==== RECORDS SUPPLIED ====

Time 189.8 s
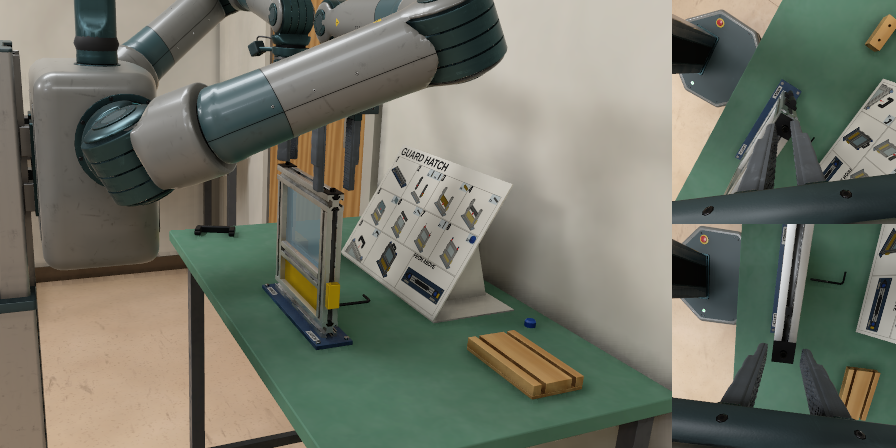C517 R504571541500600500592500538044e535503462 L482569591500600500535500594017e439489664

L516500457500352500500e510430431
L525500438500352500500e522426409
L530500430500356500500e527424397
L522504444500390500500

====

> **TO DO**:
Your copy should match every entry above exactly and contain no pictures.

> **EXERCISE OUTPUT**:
Time 189.8 s
C517 R504571541500600500592500538044e535503462 L482569591500600500535500594017e439489664

L516500457500352500500e510430431
L525500438500352500500e522426409
L530500430500356500500e527424397
L522504444500390500500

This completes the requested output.